In general, the K-nearest neighbor algorithm is the simplest and most effective classification algorithm in the field of pattern recognition and machine learning, the disadvantage is that the computation speed is not satisfactory, and all the data sets must be saved in the process of the algorithm execution, if the training data set is very large, the performance of the algorithm will be greatly reduced. Another drawback of the K-neighbor algorithm is that it is not possible to give the infrastructure information for any data, so it is not possible to know what the average instance sample and typical instance samples have. Through the experimental process can also be found that the parameters of the selection and adjustment should be based on the actual situation of several experiments to achieve a more ideal effect.

Copyright NOTICE: This article for Bo Master original article, without Bo Master permission not reproduced.

"Machine learning Combat" study notes: K-Nearest neighbor algorithm implementation

Contact Us

The content source of this page is from Internet, which doesn't represent Alibaba Cloud's opinion; products and services mentioned on that page don't have any relationship with Alibaba Cloud. If the content of the page makes you feel confusing, please write us an email, we will handle the problem within 5 days after receiving your email.
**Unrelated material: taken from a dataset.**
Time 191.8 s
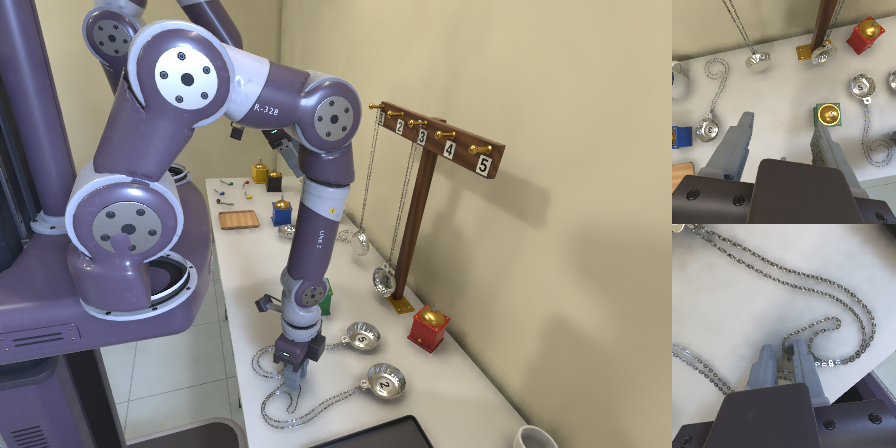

If you find any instances of plagiarism from the community, please send an email to: info-contact@alibabacloud.com and provide relevant evidence. A staff member will contact you within 5 working days.

A Free Trial That Lets You Build Big!

Start building with 50+ products and up to 12 months usage for Elastic Compute Service

  • Sales Support

    1 on 1 presale consultation

  • After-Sales Support

    24/7 Technical Support 6 Free Tickets per Quarter Faster Response

  • Alibaba Cloud offers highly flexible support services tailored to meet your exact needs.